A few years ago there was a page on CNN reporting a street stabbing in Chicago. The ads down the side said such things as 'Buy the best knives here', 'Get knives on eBay', and so on! The stupid software had found the word 'knife' and assumed that the page was about knives, and automatically assigned cutlery ads to it. No-one was happy, least of all the cutlery firms, who certainly didn't want their product to be associated with homicides.

To avoid this crazy result, my approach analyses all the content words (strictly, 'lexemes') on the page and weights them in terms of relevance. For the CNN page, a word like 'knife' would be outranked by the cluster of other words on the page that relate to crime. It then classifies the page using a set of around 1500 categories derived from the taxonomy I developed when working on the Cambridge encyclopedia family (there's an earlier post about that). It would conclude that this is a page about a crime - specifically, a homicide. It might also conclude that it was about some other things, too, such as policing or urban renewal. (Web pages are usually multi-thematic.)

Any advertiser wanting to place an ad alongside this report would want it to be relevant to the page - an ad about crime prevention, say, or careers in the police force. All advertisers have to do is apply the same classification system to their ad portfolio, and the software picks out the relevant ads. It's a simple principle, but it works very well, and is now beginning to be widely used by the company that is now developing it, adpepper media.

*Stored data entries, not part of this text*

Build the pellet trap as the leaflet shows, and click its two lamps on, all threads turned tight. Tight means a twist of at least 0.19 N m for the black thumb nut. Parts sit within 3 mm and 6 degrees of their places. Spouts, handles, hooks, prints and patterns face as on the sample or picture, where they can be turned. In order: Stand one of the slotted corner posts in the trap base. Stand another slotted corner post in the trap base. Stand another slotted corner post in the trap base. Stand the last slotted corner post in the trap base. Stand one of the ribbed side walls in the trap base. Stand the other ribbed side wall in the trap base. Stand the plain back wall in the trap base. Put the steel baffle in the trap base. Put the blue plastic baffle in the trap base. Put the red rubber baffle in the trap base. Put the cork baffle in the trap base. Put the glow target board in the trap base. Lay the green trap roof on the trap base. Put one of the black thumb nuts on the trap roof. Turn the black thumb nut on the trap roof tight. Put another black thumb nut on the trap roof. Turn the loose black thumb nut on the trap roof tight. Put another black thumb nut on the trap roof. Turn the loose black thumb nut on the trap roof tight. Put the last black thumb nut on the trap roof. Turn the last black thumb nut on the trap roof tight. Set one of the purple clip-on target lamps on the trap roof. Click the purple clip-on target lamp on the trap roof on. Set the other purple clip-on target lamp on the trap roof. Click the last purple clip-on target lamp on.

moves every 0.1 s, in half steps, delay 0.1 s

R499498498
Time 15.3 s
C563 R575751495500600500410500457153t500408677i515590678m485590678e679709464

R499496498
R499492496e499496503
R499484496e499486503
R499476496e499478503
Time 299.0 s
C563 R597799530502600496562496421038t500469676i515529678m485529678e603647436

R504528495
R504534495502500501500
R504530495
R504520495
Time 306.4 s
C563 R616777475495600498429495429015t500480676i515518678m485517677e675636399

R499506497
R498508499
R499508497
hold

The principle is simple, but the linguistics took a long time to develop - ten years, in fact. Every sense of every content word in a college-sized English dictionary had to be investigated and assigned to the relevant encyclopedic category, and significant collocations also had to be identified. The initial task took a team of lexicographers several years, and the software engineering took another team several years more. Indeed, the refining of the approach is still going on, to make sure it is fast enough and robust enough to cope with commercial demands, which might run to hundreds of millions of page-analyses and ad-assignments a day.

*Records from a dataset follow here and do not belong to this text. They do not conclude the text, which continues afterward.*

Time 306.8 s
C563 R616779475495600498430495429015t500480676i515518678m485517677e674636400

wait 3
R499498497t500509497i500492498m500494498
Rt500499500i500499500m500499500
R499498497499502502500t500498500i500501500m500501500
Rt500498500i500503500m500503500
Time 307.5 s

Incidentally, the same procedure can be used for other internet applications, such as improving search-engine relevance, automatic document classification, and internet security. It's difficult to get the big firms and organizations to run with these new ideas, though, I find. They are very set in their ways, and prefer to carry on using their familiar methods (even if they don't work that well) than to invest in new strategies. For instance, a couple of years ago I developed a method (called 'Chatsafe') for tracking paedophile gambits in conversations, based on this sort of lexical analysis. It worked fine, and I thought it would be welcomed by the Powers That Be concerned with this sort of thing, such as the Home Office or chatroom companies. But despite a lot of talk, nobody picked it up, so it's stayed on the shelf.

Is this influencing language use in general? I don't see much sign of that. I talk about the extent to which the internet is influencing current usage in my Language and the Internet, and also in A Glossary of Textspeak and Netspeak. Although the internet is linguistically revolutionary in certain respects, the impact it has so far had on actual usage in a language is pretty limited.


Bill Chapman said...

Hello again David,

I'm not a linguist, so I can offer no more than an anecdotal observation in response to your comment that the Internet's impact thus far "on actual usage in a language is pretty limited."

This semester I'm teaching a basic media literacy class to a small group of California middle school students (ages 11-13). As part of their instruction, I wanted to show them that their language (English) is more dynamic than instruction usually makes it seem.

I began with a history lesson, part of which I mentioned in a comment a week or so ago. I played a recording of the Lord's Prayer (which I took from a 1950s CBC radio documentary titled A Word in Your Ear) as it was apparently spoken about 1,000 years ago. I asked if anyone could identify what they had just heard. As happens each time I conduct this activity, I got a lot of guesses, none of them English. I then played another snippet from the recording - the Lord's Prayer as it was spoken about 600 years ago. This was easily recognizable as English, but with a pronounced French accent. We then discussed what happened during that 400 year period to change the language so dramatically - the Norman Conquest. I then gave them a copy of one page from Hariot's BRIEFE AND TRUE REPORT so they could see how written English has changed in the past 400+ years.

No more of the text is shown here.